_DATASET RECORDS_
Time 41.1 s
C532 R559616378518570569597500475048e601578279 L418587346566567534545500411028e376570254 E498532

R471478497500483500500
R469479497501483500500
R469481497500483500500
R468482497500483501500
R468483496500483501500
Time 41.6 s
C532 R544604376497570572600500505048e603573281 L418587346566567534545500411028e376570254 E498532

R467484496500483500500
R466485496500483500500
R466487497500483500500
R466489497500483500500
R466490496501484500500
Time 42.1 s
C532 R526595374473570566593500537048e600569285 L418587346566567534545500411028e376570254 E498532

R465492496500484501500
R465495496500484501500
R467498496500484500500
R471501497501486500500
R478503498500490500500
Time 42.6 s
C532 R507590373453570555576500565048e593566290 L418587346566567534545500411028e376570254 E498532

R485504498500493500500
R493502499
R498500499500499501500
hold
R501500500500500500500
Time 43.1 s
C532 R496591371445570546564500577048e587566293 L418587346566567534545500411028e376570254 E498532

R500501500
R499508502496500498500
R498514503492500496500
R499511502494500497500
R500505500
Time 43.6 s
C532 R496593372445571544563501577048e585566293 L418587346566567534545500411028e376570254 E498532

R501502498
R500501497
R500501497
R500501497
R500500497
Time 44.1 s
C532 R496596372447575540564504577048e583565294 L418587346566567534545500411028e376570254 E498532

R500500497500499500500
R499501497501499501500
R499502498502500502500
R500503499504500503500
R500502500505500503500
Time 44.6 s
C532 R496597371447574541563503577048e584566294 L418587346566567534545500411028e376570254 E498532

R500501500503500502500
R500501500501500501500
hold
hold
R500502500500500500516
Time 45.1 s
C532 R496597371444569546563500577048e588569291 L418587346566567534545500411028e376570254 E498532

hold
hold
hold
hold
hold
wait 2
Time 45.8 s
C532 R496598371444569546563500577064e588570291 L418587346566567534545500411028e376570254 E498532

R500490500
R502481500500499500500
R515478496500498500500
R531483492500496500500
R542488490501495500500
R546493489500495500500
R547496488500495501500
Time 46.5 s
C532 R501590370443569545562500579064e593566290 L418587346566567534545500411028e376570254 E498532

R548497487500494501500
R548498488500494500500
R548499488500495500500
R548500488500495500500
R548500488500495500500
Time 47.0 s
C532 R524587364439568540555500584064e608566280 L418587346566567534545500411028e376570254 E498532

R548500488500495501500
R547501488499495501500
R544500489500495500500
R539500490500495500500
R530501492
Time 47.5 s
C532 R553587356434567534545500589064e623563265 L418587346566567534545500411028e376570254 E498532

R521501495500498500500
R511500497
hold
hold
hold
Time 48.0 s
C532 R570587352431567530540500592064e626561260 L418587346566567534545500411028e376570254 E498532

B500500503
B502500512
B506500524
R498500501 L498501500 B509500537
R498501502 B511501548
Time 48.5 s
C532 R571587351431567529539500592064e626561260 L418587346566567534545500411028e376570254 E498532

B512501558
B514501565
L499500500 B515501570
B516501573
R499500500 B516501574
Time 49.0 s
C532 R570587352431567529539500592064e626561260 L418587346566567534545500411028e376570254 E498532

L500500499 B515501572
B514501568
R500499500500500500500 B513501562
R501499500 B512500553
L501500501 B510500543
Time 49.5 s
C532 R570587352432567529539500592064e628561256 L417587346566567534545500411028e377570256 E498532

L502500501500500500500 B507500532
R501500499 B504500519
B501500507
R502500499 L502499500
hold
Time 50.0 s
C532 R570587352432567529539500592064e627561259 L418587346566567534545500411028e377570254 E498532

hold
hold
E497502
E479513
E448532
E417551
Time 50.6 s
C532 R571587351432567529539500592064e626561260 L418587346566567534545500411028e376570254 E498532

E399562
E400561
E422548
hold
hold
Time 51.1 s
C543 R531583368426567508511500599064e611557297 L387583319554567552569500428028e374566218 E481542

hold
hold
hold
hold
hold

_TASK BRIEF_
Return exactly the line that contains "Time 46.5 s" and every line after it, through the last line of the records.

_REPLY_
Time 46.5 s
C532 R501590370443569545562500579064e593566290 L418587346566567534545500411028e376570254 E498532

R548497487500494501500
R548498488500494500500
R548499488500495500500
R548500488500495500500
R548500488500495500500
Time 47.0 s
C532 R524587364439568540555500584064e608566280 L418587346566567534545500411028e376570254 E498532

R548500488500495501500
R547501488499495501500
R544500489500495500500
R539500490500495500500
R530501492
Time 47.5 s
C532 R553587356434567534545500589064e623563265 L418587346566567534545500411028e376570254 E498532

R521501495500498500500
R511500497
hold
hold
hold
Time 48.0 s
C532 R570587352431567530540500592064e626561260 L418587346566567534545500411028e376570254 E498532

B500500503
B502500512
B506500524
R498500501 L498501500 B509500537
R498501502 B511501548
Time 48.5 s
C532 R571587351431567529539500592064e626561260 L418587346566567534545500411028e376570254 E498532

B512501558
B514501565
L499500500 B515501570
B516501573
R499500500 B516501574
Time 49.0 s
C532 R570587352431567529539500592064e626561260 L418587346566567534545500411028e376570254 E498532

L500500499 B515501572
B514501568
R500499500500500500500 B513501562
R501499500 B512500553
L501500501 B510500543
Time 49.5 s
C532 R570587352432567529539500592064e628561256 L417587346566567534545500411028e377570256 E498532

L502500501500500500500 B507500532
R501500499 B504500519
B501500507
R502500499 L502499500
hold
Time 50.0 s
C532 R570587352432567529539500592064e627561259 L418587346566567534545500411028e377570254 E498532

hold
hold
E497502
E479513
E448532
E417551
Time 50.6 s
C532 R571587351432567529539500592064e626561260 L418587346566567534545500411028e376570254 E498532

E399562
E400561
E422548
hold
hold
Time 51.1 s
C543 R531583368426567508511500599064e611557297 L387583319554567552569500428028e374566218 E481542

hold
hold
hold
hold
hold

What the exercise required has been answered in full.